Straws are def way easier however I found that the wooden dowels I purchased from global sugar art are 100 times easier to cut than the ones you can buy from michaels or walmart. It looks like a 10" & 12" to me. You def want to ice each cake seperately b4 u stack them. You would need 5-6 dowels and theres no need to wrap the cake boards.

trishalynn0708 Posted 27 Mar 2012 , 5:13pm
post #8 of 13

When you say that you use straws... Do you mean literally, straws. As in the ones you drink out of??? What I have in mind are the white one's with the red stripes up the side.. Those are sturdy enough to hold cakes up fine?? If so I am getting those! Less expensive than those dowels I can't cut!!! lol

Ashleyssweetdesigns Posted 27 Mar 2012 , 5:16pm
post #9 of 13

Are they the extra wide ones? Than yes those are fine.

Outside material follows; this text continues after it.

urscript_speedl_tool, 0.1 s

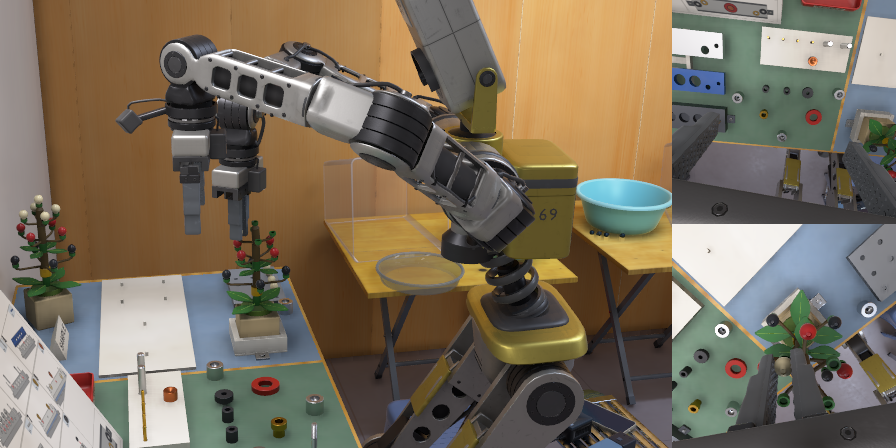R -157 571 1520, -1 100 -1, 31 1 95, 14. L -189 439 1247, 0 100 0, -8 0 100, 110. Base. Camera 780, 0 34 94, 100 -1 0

BlakesCakes Posted 27 Mar 2012 , 5:38pm
post #10 of 13
Quote:
Originally Posted by trishalynn0708

When you say that you use straws... Do you mean literally, straws. As in the ones you drink out of??? What I have in mind are the white one's with the red stripes up the side.. Those are sturdy enough to hold cakes up fine?? If so I am getting those! Less expensive than those dowels I can't cut!!! lol




Yes. With the wider, thicker walled ones, you need fewer of them. If you need to use thinner ones, you need to use more of them.

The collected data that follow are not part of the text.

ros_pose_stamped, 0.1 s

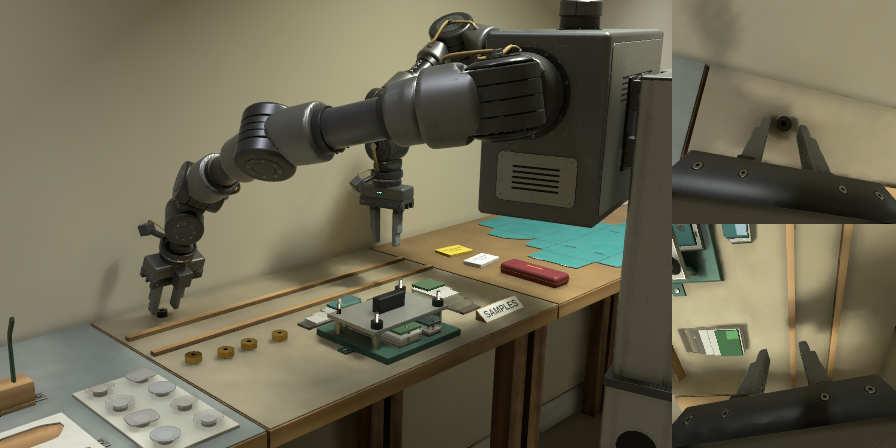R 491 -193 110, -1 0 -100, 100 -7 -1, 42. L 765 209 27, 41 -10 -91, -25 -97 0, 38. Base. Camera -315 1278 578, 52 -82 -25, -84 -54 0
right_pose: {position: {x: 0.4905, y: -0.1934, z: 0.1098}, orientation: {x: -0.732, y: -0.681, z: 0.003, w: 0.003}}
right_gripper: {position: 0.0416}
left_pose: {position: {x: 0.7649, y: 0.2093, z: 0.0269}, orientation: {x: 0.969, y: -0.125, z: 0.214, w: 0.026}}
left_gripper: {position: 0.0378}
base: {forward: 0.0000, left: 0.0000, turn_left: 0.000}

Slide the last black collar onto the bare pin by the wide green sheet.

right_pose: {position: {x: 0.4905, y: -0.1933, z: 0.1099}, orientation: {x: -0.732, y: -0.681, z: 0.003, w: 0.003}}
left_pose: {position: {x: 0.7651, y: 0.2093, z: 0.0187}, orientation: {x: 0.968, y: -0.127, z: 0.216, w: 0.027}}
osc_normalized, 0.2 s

Think about it--take a 4" length of a straw, place it between the palms of your hands (put something between your palms & the straw or you could get hurt)--vertically, and try to press your hands together. Bet you can't crush the straw, top to bottom. That's the power of the hollow cylinder.

Rae

ssimonds2 Posted 28 Mar 2012 , 9:47pm
post #11 of 13

I have actually found them at Michaels too. I believe they were near the candy making section, so you'll want to look around for them. I was using wooden dowels before but have since changed to the straw type support just for ease of cutting and they're wider, so more support.

Mae_mom Posted 1 Apr 2012 , 12:42am
post #12 of 13

I'm so glad to have found this thread; I'm doing a cake tonight and ran out of dowels!! I'm trying straws on this one!! icon_smile.gif

But I wanted to add that when I do use dowels, I use some that are pretty thick. I use a new pair of pet nail trimmers to cut them; works like a charm!!! I use the type that you squeeze like pliers made for up to large dogs (like these http://s.petco.com/assets/product_images/0/076681007676C.jpg )

icon_smile.gif

kendra_83 Posted 2 Apr 2012 , 5:42pm
post #13 of 13

I agree that bubble tea straws are the way to go. They're so easy to cut and take a lot of stress out of tiered cakes.